Schlußbeweis
Endlich wenn alle Geschöpfe nur dann Empfindung besäßen,
Falls man sie auch den Atomen, daraus sie gebildet sind, gäbe,
Welche besondren bekäme das Menschengeschlecht dann zu eigen?
Offenbar würden dann diese bald schütterndes Lachen erheben,
Bald mit der Tränen Tau die Wimpern und Wangen benetzen,
Würden auch viel zu reden verstehn von der Mischung der Stoffe
Und dann weiter zu forschen nach ihren ureignen Atomen!
Denn da sie ähnlich, so wären wie sterbliche Menschen als Ganzes,
Müßten auch solche Atome nun wieder aus ändern bestehen,
Diese dann wieder aus ändern, so daß kein Ende zu sehn ist.
Daraus folgte, daß alles, was redet und lacht und Verstand hat,
Aus Atomen bestünde (so meinst du), die ebenso täten!
Aber wir sahen ja doch, dies ist blödsinniger Wahnwitz:
Lachen kann doch auch das, was aus lachendem Stoff nicht erwachsen;
Was Verstand hat und weiß mit Beweisen gelehrt zu verfahren,
Braucht nicht hervorzugehn aus beredten, verständigen Keimen.
Warum sollten demnach die sinnenbegabten Geschöpfe
Nicht aus Keimen bestehn, die völlig der Sinne entbehren?
Schließlich wir sind doch alle von himmlischem Samen entsprossen,
Und Ein Vater erzeugte uns alle.
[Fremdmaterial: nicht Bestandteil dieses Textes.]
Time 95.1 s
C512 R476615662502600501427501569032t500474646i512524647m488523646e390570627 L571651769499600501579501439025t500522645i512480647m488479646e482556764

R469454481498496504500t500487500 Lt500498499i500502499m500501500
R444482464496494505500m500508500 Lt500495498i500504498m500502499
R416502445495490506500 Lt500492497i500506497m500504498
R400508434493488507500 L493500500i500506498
Sobald nur die Tropfen
Seines befruchtenden Regens empfängt die befruchtete Mutter
Erde, gebiert sie die schimmernde Frucht und die labenden Bäume
Und das Menschengeschlecht mit sämtlichen Sippen der Tiere.
Dann reicht Nahrung sie dar, mit der sie den Körper ernähren,
Ihres Lebens genießen und zeugend sorgen für Nachwuchs.
Darum hat sie mit Fug auch den Mutternamen erhalten.
Ebenso kehrt, was der Erde vorher entstammt ist, zur Erde
Wieder zurück, und es steigt, was aus Äthers Höhen herabkam,
Wieder empor und zurück empfängt es das Himmelsgewölbe.
Denn es vernichtet der Tod nichts derart, daß er des Stoffes
Urelemente zerstörte. Er trennt nur ihre Verbindung;
Dann verbindet er weiter das ein' und andre und wirkt so,
Daß er bei allen die Formen verkehrt und die Farben verändert,
Daß sie Empfindung erhalten und plötzlich dann wieder verlieren.
Daraus lernst du, wie wichtig es ist, mit welchen Atomen,
Ferner in welchem Gefüge die Grundelemente verkehren,
Und wie sich endlich gestalte die gegenseit'ge Bewegung.
Glaub auch ja nicht, es ruhe im Grunde der ew'gen Atome,
Was wir so hin und her auf der Oberfläche der Dinge
Flutend und bald entstehend, dann plötzlich vergehend erblicken.
Ist es doch selbst bei unserm Gedicht recht wichtig, wie jede
Letter in Reihe sich stellt und mit anderen Lettern verbindet.
Denn dieselbigen Lettern bezeichnen ja Himmel und Erde,
Meer und Ströme und Sonne, wie Korn, Obst, lebende Wesen;
Wenn auch nicht alle sich gleichen, so ist doch bei weitem die Mehrzahl
Ähnlich; erst Ordnung und Lage bewirkt die Scheidung der Sachen.
Mit den Dingen nun selbst steht's ebenso: wenn sich des Urstoffs
Ordnung, Lage, Gestaltung, Zusammenstoß und Bewegung
Ändern, dann müssen zugleich die Dinge sich selber verändern.